Başarı yolunda yasal doping: Duygusal Zeka
1990’lı yıllardan beri bir kavram olarak hayatımızda var olan duygusal zeka (EQ), hem kendimize hem de başka insanlara ait duyguları anlama, sezme, ifade edebilme, hissedebilme, çözümleme ve yönetme yetisi anlamına geliyor. İşyerinde duygusal zeka kullanımı ise özellikle başarılı liderlerin etki alanını ve gücünü artırmaları için başvurdukları yöntemlerden biri. Bir anlamda üstüne çıkılacak yapının zemini, çimentosu. Duygusal zeka olmadan psikolojik güven ortamından, insan-merkezli şirketlerden, duygusal çeviklikten ya da kapsayıcılıktan bahsedemeyiz.
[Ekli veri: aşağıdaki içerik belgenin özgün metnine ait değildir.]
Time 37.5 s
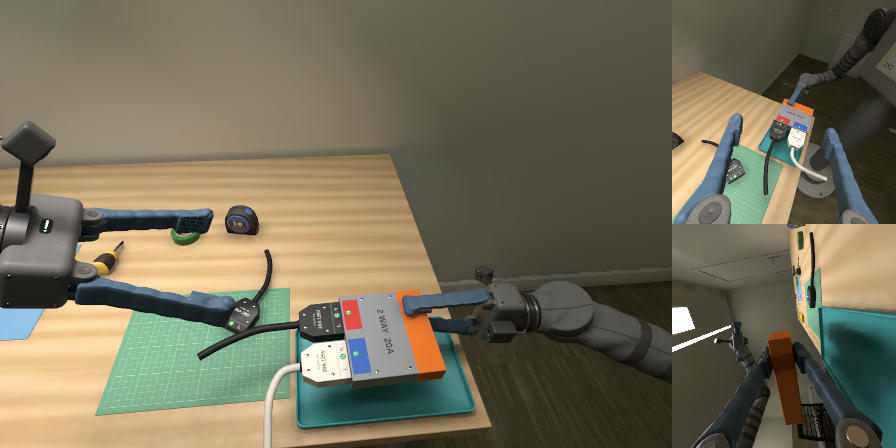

Harvard Üniversitesi tarafından yayınlanan makalede duygusal zekanın bileşenleri; Özfarkındalık, Özdenetim, Sosyal Farkındalık, Sosyal Beceri olarak sayılıyor. Makale duygusal zekasını geliştirmek isteyenlere şu üç öneriyi sunuyor:
- Duygularınızı tanıyın ve onları isimlendirin.
- Çevrenize karşı açık ve şeffaf olun, kendinizle ilgili geribildirimler isteyin
- Kitap (özellikle roman) okuyun. Araştırmalar okumanın başkalarıyla empati kurma gücünüzü artıracağını gösteriyor.
İnsan-merkezli işyerleri, empatik liderlik, mutlu çalışanlar, başarıdan başarıya koşan şirketler… Alınacak yol çok ama merak etmeyin, hepsi için ihtiyacınız olan tek bir şey var: Duygusal zeka. Liderseniz çalışanlarınızla, çalışansanız yöneticileriniz ve iş arkadaşlarınızla sağlıklı iletişim kurmaya, onları önemsemeye, hissetmeye, anlamaya emek verirseniz sonrası kartopu gibi birbirine eklenip büyüyerek gelir.